Generator Elucidator

May 21, 2016

Generators are an interesting trope of programming languages that have been around for a long time but have just recently become a popular tool for the modern programmer. Python has had generators for some time but JavaScript just recently gained them in ES2015. What exactly is a generator in these languages and does Perl 6 support something like it? It turns out Perl 6 has a number of features that—though not a one-to-one comparison—provide the same or more expressiveness.

Python & JS Generators

Python generators were added back in 2001. To define a generator you declare just as you would a regular function (def foo():) but instead of using return you use the yield keyword. This allows you to pass a value to the caller of your function and then pause the execution of your generator function until it is called again. At which point, it will proceed from just following the previous yield statement until it reaches another yield or the end of the function.

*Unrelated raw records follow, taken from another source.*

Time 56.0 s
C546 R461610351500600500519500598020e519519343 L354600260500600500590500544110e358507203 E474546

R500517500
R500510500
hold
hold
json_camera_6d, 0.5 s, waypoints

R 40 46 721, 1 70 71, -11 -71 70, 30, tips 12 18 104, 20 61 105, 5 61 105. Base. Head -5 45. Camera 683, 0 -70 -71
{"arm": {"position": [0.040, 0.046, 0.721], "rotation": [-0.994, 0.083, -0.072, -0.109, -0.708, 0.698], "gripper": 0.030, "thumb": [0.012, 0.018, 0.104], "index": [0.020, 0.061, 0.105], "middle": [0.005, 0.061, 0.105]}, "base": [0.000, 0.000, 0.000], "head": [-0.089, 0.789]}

Generators like this (and JavaScript's) are known as semi-coroutines and this is because unlike full coroutines, they don't pass to some other coroutine, they merely return intermediary values to the caller's scope. While seemingly limited, this pattern is quite useful for creating iterators in a highly-customizable way. For the terminology nut: a generator function builds a generator iterator which can then be called and used just as other iterables. In both Python and JavaScript this is done by calling the next function on the iterator (in JavaScript's case it's actually a method) or via the for loop.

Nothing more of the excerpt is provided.